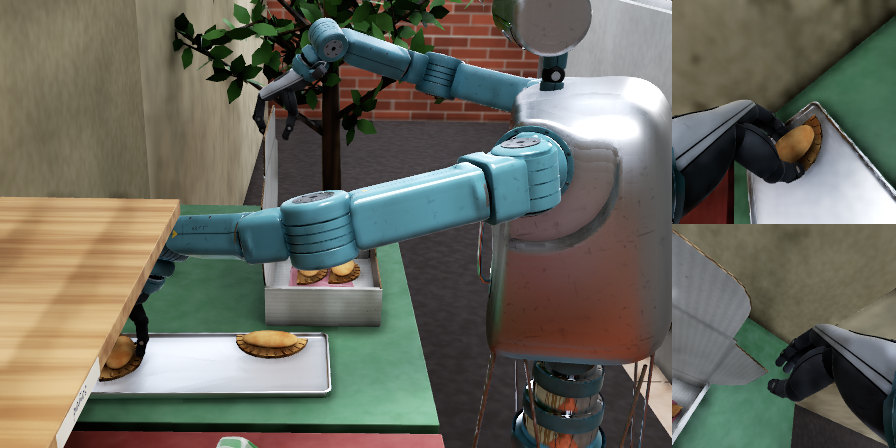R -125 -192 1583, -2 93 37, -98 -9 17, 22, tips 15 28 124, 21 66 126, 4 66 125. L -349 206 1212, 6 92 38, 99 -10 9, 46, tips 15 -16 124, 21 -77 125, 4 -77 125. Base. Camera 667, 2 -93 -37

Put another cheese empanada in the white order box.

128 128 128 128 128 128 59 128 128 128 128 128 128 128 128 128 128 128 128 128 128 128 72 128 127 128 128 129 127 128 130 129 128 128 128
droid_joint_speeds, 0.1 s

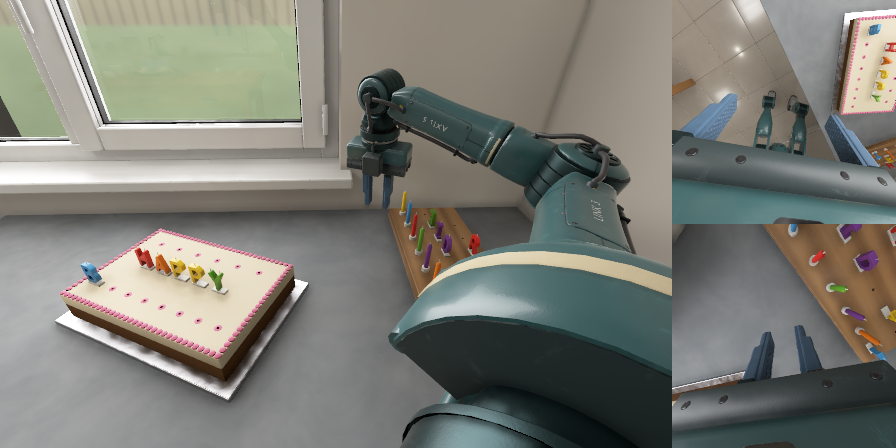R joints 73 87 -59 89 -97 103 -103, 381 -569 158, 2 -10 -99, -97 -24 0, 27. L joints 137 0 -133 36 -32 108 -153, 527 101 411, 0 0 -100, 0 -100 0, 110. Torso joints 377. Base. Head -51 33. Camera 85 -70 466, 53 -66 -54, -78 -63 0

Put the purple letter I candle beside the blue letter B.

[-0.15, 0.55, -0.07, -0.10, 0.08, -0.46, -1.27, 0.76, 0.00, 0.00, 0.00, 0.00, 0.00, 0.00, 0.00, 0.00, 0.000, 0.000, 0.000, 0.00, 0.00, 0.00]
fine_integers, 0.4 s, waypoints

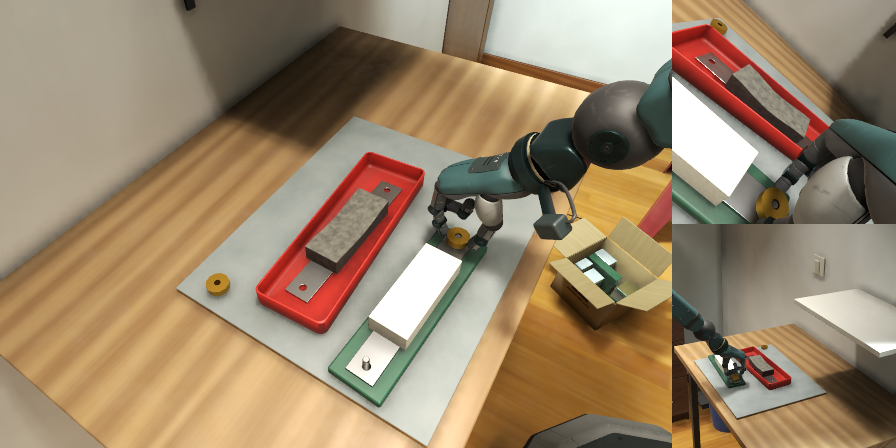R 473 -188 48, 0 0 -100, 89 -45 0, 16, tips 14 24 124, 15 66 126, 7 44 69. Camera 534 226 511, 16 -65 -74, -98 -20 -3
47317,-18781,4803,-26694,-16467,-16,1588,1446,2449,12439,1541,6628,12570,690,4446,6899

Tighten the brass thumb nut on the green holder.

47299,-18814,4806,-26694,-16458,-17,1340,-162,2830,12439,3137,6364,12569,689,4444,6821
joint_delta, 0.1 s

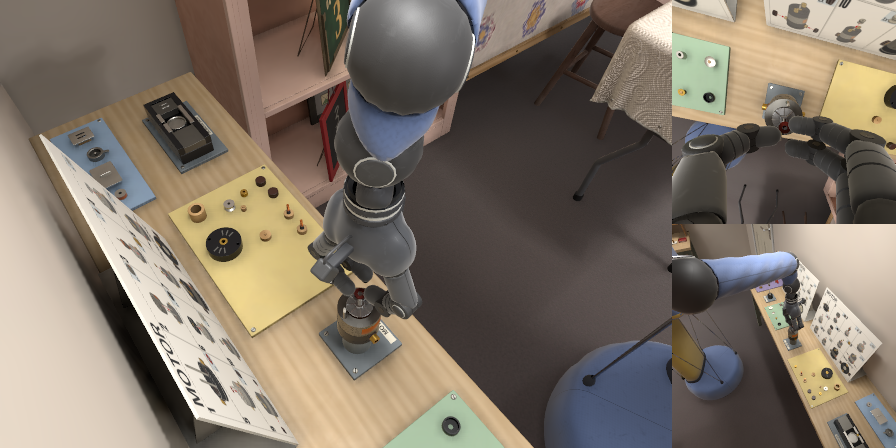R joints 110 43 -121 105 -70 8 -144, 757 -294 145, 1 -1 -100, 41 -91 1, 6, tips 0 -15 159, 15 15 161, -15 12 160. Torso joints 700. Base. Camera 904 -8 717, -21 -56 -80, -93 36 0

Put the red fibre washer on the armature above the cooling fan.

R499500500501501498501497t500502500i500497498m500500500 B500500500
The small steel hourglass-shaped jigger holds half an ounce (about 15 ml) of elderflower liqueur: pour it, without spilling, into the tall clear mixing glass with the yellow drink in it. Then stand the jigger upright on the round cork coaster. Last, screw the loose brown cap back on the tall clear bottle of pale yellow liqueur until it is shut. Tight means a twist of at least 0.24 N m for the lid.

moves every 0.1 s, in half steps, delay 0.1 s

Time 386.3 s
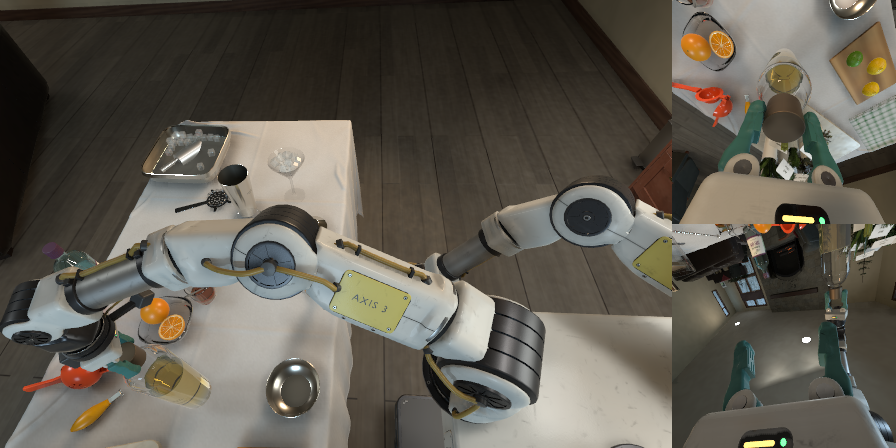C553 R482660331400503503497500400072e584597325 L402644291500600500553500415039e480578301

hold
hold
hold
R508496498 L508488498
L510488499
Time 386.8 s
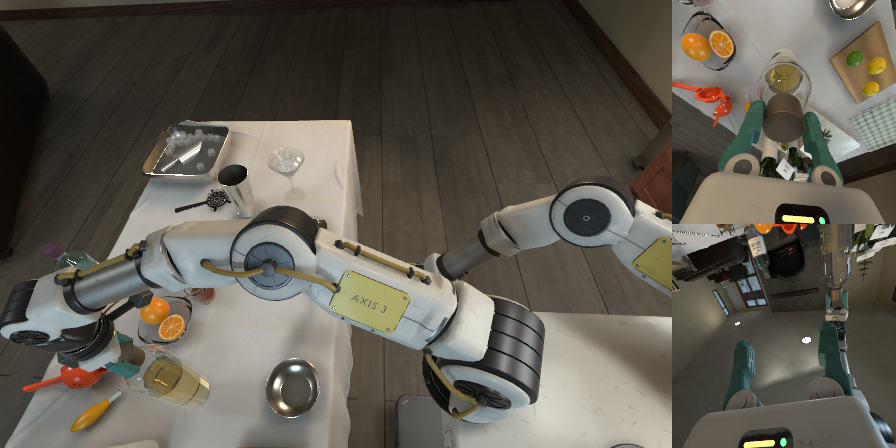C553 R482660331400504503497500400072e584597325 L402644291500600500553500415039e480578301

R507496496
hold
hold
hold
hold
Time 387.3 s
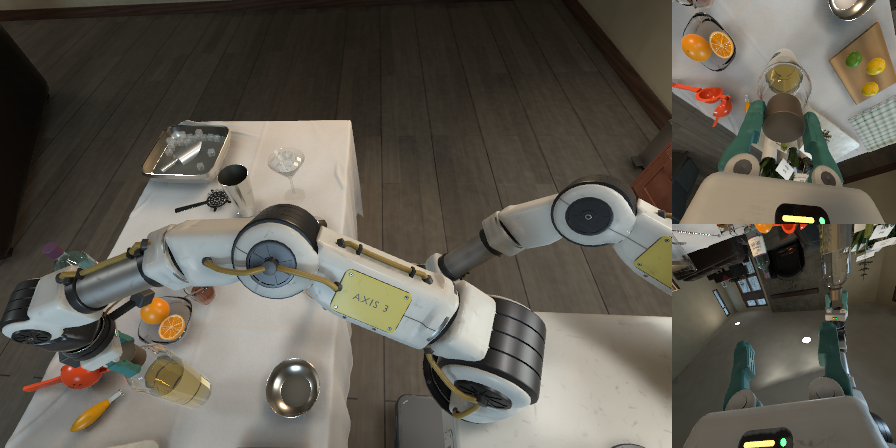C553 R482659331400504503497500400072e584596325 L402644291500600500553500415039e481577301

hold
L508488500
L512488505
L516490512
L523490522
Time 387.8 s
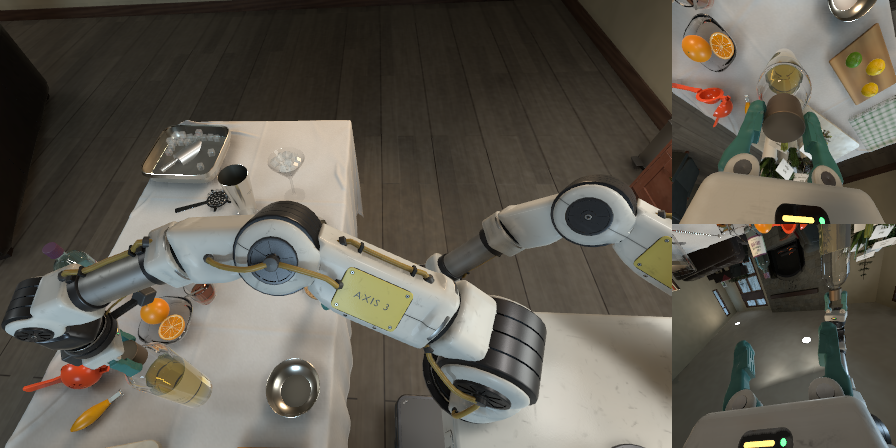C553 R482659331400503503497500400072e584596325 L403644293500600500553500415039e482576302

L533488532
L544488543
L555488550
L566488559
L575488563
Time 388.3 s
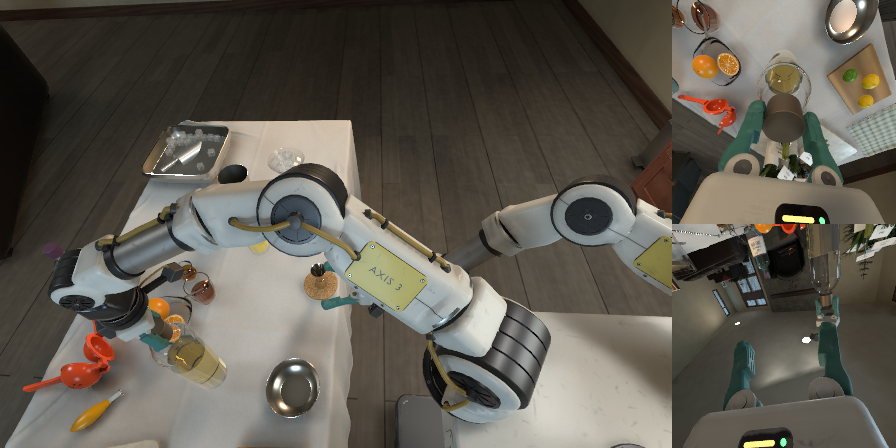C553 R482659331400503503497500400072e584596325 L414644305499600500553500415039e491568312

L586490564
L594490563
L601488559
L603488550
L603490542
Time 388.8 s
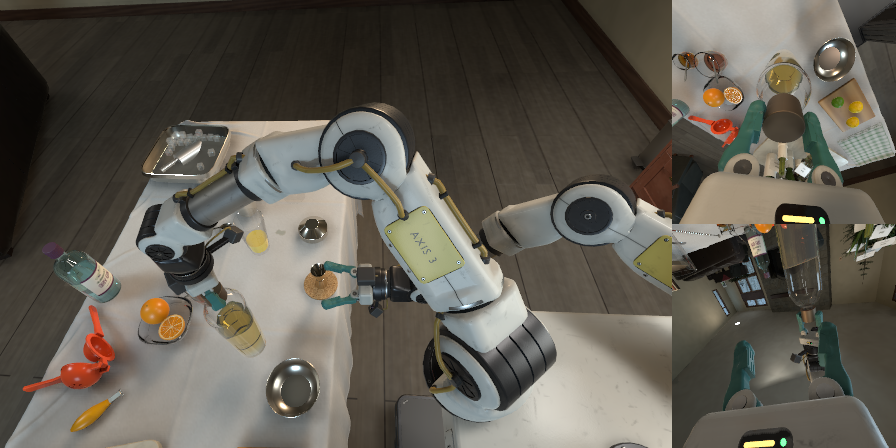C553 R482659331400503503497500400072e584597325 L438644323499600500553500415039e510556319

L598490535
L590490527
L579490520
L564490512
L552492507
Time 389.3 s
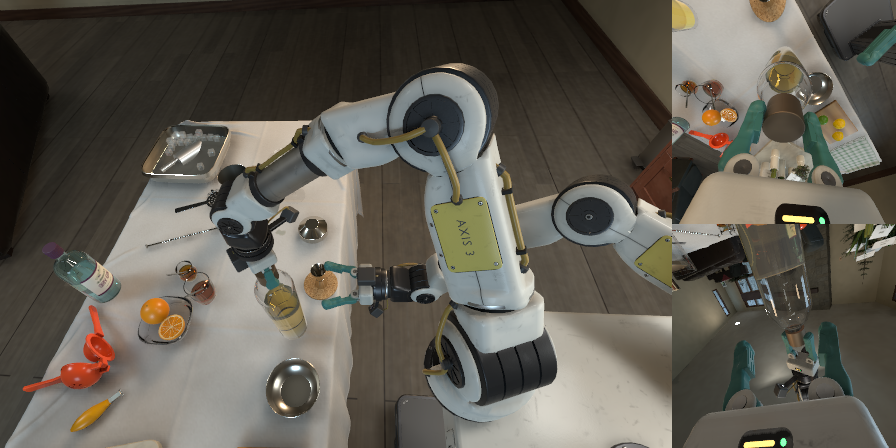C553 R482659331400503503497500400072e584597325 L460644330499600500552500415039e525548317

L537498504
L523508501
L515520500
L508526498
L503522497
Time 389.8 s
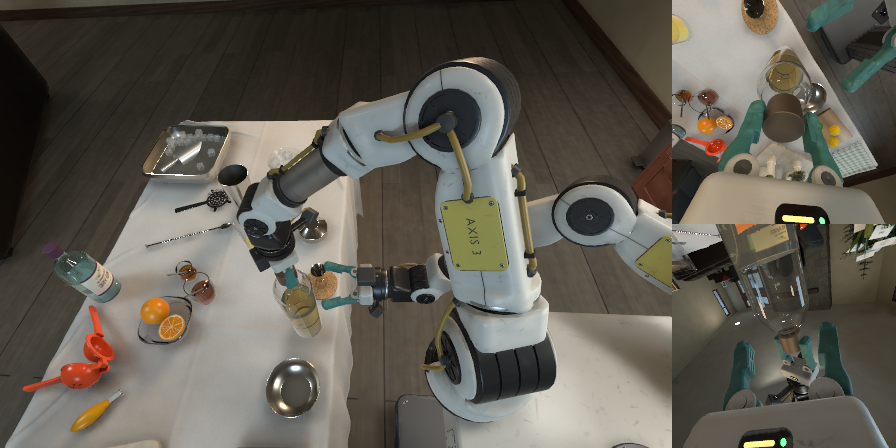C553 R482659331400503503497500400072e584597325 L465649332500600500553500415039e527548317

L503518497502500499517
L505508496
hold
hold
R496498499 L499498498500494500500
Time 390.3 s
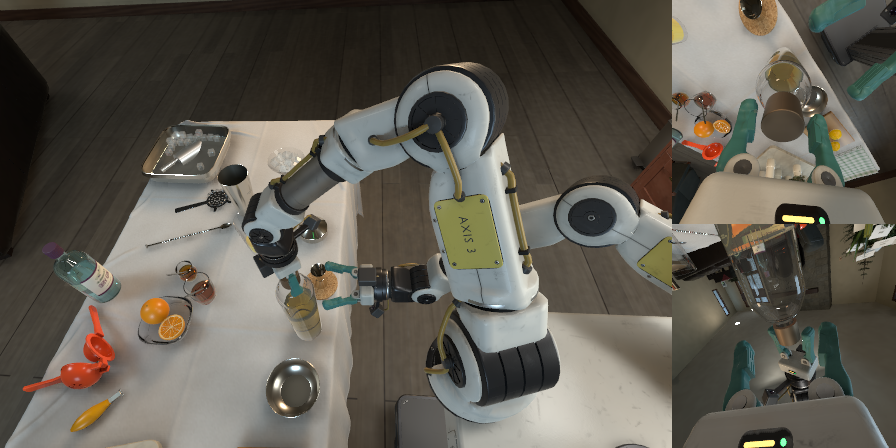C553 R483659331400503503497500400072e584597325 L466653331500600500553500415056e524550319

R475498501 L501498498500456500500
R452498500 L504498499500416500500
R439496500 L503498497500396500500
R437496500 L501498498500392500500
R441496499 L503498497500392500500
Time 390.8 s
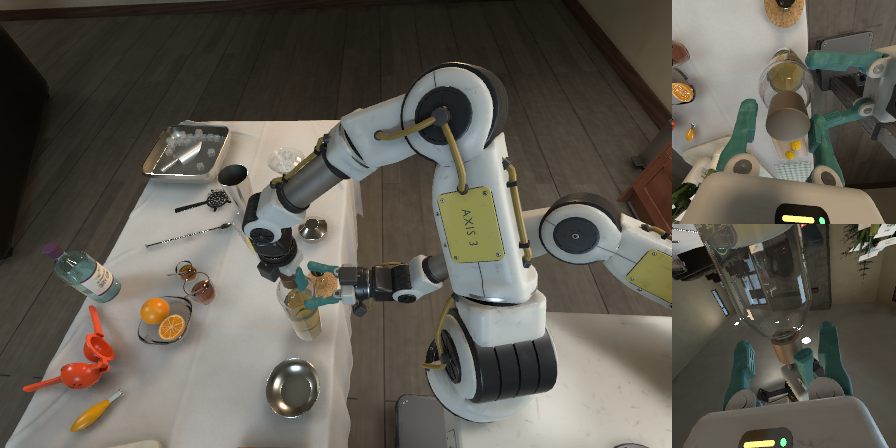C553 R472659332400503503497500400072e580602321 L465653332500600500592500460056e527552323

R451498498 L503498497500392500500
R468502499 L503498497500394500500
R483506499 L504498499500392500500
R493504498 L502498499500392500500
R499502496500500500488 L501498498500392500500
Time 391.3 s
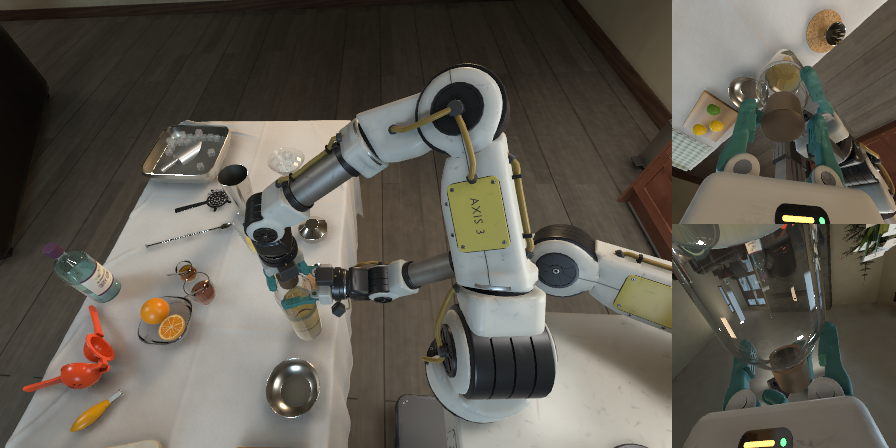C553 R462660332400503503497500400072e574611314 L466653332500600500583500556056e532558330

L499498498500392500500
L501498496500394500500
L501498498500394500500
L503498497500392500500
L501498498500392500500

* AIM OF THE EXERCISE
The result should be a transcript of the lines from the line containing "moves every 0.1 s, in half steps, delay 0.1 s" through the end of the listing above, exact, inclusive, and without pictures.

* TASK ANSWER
moves every 0.1 s, in half steps, delay 0.1 s

Time 386.3 s
C553 R482660331400503503497500400072e584597325 L402644291500600500553500415039e480578301

hold
hold
hold
R508496498 L508488498
L510488499
Time 386.8 s
C553 R482660331400504503497500400072e584597325 L402644291500600500553500415039e480578301

R507496496
hold
hold
hold
hold
Time 387.3 s
C553 R482659331400504503497500400072e584596325 L402644291500600500553500415039e481577301

hold
L508488500
L512488505
L516490512
L523490522
Time 387.8 s
C553 R482659331400503503497500400072e584596325 L403644293500600500553500415039e482576302

L533488532
L544488543
L555488550
L566488559
L575488563
Time 388.3 s
C553 R482659331400503503497500400072e584596325 L414644305499600500553500415039e491568312

L586490564
L594490563
L601488559
L603488550
L603490542
Time 388.8 s
C553 R482659331400503503497500400072e584597325 L438644323499600500553500415039e510556319

L598490535
L590490527
L579490520
L564490512
L552492507
Time 389.3 s
C553 R482659331400503503497500400072e584597325 L460644330499600500552500415039e525548317

L537498504
L523508501
L515520500
L508526498
L503522497
Time 389.8 s
C553 R482659331400503503497500400072e584597325 L465649332500600500553500415039e527548317

L503518497502500499517
L505508496
hold
hold
R496498499 L499498498500494500500
Time 390.3 s
C553 R483659331400503503497500400072e584597325 L466653331500600500553500415056e524550319

R475498501 L501498498500456500500
R452498500 L504498499500416500500
R439496500 L503498497500396500500
R437496500 L501498498500392500500
R441496499 L503498497500392500500
Time 390.8 s
C553 R472659332400503503497500400072e580602321 L465653332500600500592500460056e527552323

R451498498 L503498497500392500500
R468502499 L503498497500394500500
R483506499 L504498499500392500500
R493504498 L502498499500392500500
R499502496500500500488 L501498498500392500500
Time 391.3 s
C553 R462660332400503503497500400072e574611314 L466653332500600500583500556056e532558330

L499498498500392500500
L501498496500394500500
L501498498500394500500
L503498497500392500500
L501498498500392500500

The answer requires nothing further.